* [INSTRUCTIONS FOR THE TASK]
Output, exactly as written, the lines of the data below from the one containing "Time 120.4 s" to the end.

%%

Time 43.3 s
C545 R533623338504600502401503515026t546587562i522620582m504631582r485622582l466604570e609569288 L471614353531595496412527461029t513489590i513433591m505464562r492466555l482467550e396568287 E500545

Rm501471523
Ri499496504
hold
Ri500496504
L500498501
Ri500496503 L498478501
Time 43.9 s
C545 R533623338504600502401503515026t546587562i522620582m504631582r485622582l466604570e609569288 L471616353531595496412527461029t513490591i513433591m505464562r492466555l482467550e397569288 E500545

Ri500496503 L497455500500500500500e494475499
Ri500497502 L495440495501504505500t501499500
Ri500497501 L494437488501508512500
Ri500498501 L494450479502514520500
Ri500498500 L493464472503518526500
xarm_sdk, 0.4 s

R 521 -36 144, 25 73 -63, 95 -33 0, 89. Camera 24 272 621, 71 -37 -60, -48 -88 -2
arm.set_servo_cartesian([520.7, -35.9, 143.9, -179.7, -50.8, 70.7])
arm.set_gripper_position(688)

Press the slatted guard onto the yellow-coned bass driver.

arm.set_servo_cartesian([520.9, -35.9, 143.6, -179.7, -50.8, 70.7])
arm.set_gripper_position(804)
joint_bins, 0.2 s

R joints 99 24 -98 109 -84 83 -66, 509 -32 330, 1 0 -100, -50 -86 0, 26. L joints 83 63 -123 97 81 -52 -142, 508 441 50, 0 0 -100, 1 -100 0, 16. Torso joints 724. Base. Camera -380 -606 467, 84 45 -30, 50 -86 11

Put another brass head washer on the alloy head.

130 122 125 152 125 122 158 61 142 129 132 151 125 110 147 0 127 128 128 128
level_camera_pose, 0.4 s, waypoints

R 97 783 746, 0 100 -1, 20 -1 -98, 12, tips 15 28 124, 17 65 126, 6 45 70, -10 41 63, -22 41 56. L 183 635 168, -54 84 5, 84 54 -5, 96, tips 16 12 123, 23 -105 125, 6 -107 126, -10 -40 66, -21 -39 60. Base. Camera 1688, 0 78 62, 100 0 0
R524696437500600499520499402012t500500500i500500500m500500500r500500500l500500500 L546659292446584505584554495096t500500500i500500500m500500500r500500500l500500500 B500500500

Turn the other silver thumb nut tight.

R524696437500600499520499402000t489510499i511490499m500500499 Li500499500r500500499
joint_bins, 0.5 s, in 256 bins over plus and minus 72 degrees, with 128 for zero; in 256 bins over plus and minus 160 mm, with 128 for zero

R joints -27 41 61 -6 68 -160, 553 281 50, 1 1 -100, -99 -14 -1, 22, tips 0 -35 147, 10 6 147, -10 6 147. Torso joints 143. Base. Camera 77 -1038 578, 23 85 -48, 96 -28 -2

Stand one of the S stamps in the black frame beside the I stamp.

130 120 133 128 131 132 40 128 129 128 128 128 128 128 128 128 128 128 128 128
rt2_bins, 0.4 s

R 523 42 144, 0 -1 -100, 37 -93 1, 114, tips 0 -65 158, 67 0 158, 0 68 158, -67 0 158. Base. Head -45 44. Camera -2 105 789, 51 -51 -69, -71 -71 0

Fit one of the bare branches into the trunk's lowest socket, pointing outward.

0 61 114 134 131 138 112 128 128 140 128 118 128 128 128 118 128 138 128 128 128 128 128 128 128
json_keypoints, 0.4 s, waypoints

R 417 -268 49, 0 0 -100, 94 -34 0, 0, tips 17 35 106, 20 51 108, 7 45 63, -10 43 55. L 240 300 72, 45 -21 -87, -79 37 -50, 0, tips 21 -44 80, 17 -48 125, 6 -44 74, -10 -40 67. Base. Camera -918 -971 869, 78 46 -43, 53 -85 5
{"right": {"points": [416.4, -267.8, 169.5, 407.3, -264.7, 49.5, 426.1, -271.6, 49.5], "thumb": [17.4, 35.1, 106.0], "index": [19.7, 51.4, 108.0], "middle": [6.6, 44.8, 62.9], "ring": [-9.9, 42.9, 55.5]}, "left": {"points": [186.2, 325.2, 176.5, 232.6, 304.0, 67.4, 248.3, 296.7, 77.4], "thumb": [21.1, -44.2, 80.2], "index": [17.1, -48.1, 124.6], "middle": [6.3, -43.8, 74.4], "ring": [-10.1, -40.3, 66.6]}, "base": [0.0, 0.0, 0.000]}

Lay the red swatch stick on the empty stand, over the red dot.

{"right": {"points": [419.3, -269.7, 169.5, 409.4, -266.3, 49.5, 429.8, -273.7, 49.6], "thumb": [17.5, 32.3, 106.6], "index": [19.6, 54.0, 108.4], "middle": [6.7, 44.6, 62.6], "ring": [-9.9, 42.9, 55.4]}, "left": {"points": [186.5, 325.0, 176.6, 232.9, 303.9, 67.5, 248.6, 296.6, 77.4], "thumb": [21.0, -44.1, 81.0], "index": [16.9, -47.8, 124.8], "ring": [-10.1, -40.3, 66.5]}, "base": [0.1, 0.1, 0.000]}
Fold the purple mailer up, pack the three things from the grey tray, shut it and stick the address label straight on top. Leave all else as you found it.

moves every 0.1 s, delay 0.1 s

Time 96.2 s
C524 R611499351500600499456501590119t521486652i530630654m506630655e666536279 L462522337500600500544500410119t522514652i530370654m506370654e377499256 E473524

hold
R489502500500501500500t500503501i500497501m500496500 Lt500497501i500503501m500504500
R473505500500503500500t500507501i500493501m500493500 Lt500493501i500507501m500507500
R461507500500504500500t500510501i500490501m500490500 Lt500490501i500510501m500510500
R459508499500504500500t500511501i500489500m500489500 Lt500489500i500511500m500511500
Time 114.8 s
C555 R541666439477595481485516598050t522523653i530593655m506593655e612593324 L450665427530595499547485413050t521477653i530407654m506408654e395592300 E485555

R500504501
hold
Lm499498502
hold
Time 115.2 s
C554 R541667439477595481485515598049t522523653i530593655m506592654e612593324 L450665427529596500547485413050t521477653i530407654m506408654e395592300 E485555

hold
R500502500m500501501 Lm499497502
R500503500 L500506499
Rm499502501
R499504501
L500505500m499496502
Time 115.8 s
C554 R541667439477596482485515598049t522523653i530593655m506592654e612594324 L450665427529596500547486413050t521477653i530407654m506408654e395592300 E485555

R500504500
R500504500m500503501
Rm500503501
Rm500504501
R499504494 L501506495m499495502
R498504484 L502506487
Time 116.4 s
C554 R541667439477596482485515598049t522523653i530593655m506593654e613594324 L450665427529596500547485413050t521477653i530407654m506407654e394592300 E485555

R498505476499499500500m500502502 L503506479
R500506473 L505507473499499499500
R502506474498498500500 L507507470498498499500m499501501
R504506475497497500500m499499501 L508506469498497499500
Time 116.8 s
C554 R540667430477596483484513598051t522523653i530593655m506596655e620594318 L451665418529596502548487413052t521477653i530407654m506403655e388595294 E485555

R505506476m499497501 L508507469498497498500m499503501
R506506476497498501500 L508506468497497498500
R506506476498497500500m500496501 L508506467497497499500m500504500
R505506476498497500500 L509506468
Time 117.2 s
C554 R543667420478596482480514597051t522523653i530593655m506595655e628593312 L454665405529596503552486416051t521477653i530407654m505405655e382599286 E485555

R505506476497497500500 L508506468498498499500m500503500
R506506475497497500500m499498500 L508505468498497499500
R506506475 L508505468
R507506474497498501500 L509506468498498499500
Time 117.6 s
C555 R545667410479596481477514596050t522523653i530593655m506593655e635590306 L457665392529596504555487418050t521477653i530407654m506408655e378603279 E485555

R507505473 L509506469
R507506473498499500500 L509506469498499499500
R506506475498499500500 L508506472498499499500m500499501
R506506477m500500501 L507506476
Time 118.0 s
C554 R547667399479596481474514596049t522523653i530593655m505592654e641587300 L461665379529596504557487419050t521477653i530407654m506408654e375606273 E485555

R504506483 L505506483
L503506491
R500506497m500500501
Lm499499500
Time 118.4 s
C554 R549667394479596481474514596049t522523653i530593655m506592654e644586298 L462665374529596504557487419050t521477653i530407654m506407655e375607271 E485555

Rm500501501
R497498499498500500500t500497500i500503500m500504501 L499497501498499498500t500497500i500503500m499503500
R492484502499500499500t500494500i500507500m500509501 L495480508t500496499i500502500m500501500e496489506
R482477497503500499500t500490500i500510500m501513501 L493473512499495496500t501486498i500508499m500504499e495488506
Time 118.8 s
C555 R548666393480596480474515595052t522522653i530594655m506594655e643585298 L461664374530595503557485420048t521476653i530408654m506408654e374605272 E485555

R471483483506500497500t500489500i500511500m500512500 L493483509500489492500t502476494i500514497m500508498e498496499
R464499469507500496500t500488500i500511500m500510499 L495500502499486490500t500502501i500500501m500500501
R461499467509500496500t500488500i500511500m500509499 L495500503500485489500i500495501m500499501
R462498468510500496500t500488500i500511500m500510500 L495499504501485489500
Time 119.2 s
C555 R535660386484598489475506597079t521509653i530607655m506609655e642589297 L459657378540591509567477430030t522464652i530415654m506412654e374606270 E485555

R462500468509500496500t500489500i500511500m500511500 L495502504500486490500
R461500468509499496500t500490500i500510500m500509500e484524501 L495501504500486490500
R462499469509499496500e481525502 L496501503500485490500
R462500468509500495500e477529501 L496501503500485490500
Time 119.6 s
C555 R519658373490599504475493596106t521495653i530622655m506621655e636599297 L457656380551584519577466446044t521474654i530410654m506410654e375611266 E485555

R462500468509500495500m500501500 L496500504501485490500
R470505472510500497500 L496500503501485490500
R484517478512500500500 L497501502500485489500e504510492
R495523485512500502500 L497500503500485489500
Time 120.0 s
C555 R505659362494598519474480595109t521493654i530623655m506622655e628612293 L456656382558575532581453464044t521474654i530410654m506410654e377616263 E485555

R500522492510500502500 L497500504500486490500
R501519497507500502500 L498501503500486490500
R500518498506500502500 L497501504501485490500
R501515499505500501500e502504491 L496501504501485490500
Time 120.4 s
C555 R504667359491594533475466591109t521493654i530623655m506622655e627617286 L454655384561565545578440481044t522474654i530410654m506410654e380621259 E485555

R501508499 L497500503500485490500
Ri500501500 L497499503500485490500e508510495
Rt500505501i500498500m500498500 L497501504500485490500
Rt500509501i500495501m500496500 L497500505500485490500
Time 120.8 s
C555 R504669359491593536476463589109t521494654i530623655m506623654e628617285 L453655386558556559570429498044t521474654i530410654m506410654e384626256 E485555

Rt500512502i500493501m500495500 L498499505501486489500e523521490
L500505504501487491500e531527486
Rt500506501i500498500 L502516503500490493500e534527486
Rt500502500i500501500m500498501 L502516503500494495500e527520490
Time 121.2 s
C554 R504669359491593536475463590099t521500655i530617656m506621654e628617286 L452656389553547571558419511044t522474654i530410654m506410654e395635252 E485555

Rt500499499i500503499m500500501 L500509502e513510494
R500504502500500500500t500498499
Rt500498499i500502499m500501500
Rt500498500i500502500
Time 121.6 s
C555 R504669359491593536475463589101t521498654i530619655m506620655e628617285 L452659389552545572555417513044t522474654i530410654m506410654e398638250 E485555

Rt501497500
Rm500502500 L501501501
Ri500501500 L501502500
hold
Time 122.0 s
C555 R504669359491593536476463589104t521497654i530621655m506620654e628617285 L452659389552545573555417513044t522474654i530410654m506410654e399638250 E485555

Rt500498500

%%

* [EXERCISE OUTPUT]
Time 120.4 s
C555 R504667359491594533475466591109t521493654i530623655m506622655e627617286 L454655384561565545578440481044t522474654i530410654m506410654e380621259 E485555

R501508499 L497500503500485490500
Ri500501500 L497499503500485490500e508510495
Rt500505501i500498500m500498500 L497501504500485490500
Rt500509501i500495501m500496500 L497500505500485490500
Time 120.8 s
C555 R504669359491593536476463589109t521494654i530623655m506623654e628617285 L453655386558556559570429498044t521474654i530410654m506410654e384626256 E485555

Rt500512502i500493501m500495500 L498499505501486489500e523521490
L500505504501487491500e531527486
Rt500506501i500498500 L502516503500490493500e534527486
Rt500502500i500501500m500498501 L502516503500494495500e527520490
Time 121.2 s
C554 R504669359491593536475463590099t521500655i530617656m506621654e628617286 L452656389553547571558419511044t522474654i530410654m506410654e395635252 E485555

Rt500499499i500503499m500500501 L500509502e513510494
R500504502500500500500t500498499
Rt500498499i500502499m500501500
Rt500498500i500502500
Time 121.6 s
C555 R504669359491593536475463589101t521498654i530619655m506620655e628617285 L452659389552545572555417513044t522474654i530410654m506410654e398638250 E485555

Rt501497500
Rm500502500 L501501501
Ri500501500 L501502500
hold
Time 122.0 s
C555 R504669359491593536476463589104t521497654i530621655m506620654e628617285 L452659389552545573555417513044t522474654i530410654m506410654e399638250 E485555

Rt500498500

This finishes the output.